Convicted child sex offender back in court

TRIGGER WARNING: This story contains graphic details of sexual assault against a child.

GREEN BAY, WI — Convicted child sex offender Hayehe:s Matthew Joseph Myke appeared back in court this month, in a post-conviction relief hearing that could reduce his time in jail.

Myke was found guilty at a jury trial in 2020 for repeatedly sexually assaulting a child in several locations and on several occasions across New York State and Wisconsin. He was sentenced to 10 years in prison.

A motion for post-conviction relief argues that the sentence exceeds the maximum penalty as set by law.

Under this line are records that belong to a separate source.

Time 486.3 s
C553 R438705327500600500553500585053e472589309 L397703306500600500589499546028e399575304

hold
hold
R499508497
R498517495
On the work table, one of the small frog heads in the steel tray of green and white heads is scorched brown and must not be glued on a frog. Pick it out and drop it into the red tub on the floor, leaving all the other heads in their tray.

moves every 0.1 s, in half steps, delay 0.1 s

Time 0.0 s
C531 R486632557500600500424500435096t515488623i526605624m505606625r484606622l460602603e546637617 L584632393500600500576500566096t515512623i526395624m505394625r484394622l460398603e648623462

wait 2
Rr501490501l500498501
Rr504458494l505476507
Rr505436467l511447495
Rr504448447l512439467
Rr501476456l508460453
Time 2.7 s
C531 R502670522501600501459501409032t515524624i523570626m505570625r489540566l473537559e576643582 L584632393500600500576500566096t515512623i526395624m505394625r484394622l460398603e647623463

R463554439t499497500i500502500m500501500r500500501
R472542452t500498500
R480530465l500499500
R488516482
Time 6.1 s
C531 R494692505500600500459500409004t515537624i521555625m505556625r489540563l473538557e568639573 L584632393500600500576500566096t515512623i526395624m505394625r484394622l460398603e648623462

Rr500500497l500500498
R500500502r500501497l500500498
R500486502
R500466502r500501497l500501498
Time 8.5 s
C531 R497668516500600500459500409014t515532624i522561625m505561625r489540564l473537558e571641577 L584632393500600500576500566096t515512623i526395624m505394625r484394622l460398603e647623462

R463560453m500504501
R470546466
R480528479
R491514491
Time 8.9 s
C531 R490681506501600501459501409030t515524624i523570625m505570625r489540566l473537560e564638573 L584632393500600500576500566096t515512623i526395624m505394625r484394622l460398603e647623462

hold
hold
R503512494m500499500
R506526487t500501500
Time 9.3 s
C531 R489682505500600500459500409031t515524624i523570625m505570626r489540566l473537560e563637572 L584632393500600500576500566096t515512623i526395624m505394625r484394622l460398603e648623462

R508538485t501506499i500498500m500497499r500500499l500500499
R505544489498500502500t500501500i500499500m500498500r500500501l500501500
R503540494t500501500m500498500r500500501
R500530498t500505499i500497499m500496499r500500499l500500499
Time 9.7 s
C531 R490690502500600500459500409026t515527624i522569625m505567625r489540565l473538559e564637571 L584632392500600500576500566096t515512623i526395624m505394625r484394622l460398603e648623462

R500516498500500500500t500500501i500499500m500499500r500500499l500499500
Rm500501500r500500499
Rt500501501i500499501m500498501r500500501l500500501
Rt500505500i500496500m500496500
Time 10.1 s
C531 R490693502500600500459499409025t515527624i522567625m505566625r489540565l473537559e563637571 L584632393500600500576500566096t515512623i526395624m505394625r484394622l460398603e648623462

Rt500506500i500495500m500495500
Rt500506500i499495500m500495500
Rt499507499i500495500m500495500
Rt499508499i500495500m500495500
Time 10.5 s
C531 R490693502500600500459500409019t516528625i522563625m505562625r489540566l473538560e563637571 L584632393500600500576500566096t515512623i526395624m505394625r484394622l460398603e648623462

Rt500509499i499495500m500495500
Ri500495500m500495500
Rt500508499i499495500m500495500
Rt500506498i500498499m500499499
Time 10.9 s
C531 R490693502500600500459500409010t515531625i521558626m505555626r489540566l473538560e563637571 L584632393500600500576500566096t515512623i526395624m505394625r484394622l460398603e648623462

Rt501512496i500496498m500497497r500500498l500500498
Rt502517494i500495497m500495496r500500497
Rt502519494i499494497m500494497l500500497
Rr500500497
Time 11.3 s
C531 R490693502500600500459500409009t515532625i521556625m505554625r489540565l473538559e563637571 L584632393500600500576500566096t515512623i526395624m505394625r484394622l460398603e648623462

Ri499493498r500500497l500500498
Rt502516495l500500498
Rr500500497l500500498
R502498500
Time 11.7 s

It can also include grounds outside the record, including errors of the judge, jury or lawyers that were not discovered until after conviction.

Myke claims that he wasn’t aware he could testify on his own behalf in the jury trial, and says he produced text messages to his legal team that they did not submit during the trial.

Myke did not take the stand during the jury trial and, according to transcripts from the relief hearing, on multiple occasions told his lawyers he would not take the stand, maintaining his innocence.

Court records show that Myke sexually assaulted a 15 year old in at least seven incidents — one taking place at a pow-wow in Wisconsin while he was married and living in the state.

Graphic details on those incidents were outlined in a letter between the Brown County District Attorney David Lasee and Myke’s attorney Shane Brabazon.

In the letter, Lasee says the assaults escalated over time.

In September 2020, Myke was sentenced by Wisconsin Justice John P. Zakowski to 10 years in state prison along with an additional 10 years in extended supervision. He must complete 1000 hours of community service and can have no contact with the victim or anyone under the age of 18. He is currently serving his prison sentence at the Oshkosh Correctional Institution in Wisconsin.

Eyewitnesses at trial say Myke apologized to the victim, saying he never meant for things to go as far as they did, just prior to the judge reading his sentence.

Myke was also ordered to undergo a sex offender treatment evaluation and must submit a DNA sample to the Sex Offender Registry Program.

Before the trial, Myke was appointed a faithkeeper at Sour Springs Longhouse on Six Nations.

As part of his defence, 30 people from Six Nations, Niagara Falls, Buffalo, Oneida Nation of the Thames and Fort Erie’s Haudenosaunee communities wrote letters to the judge —  asking for Myke to not be sent to prison — causing outrage across Haudenosaunee communities in Canada and the United States. Several of those supporters stated that Myke did not deserve to serve time in prison for child rape because he is a faithkeeper, can speak the Cayuga language and conduct ceremonies.

Members of the victim’s family told TRT it was Myke’s traditional role as a faithkeeper in the longhouse tradition that introduced the man to the victim.

At least one person who wrote a letter of support told TRT they were not told about the nature of the charges that Myke was facing when they were asked to write him a letter of support. Upon news breaking about the nature of the charges he was facing, at least one of those supporters wrote to the Brown County courts, withdrawing their letter of support. Another individual lost their job for writing a letter of support and others were asked to step down from positions in leadership at indigenous organizations because of their support letters — including a push by the Haudenosaunee Women’s National Lacrosse team to remove a team manager for their support letter.

The judge will present a written decision on the appeal for post-conviction relief at a later date.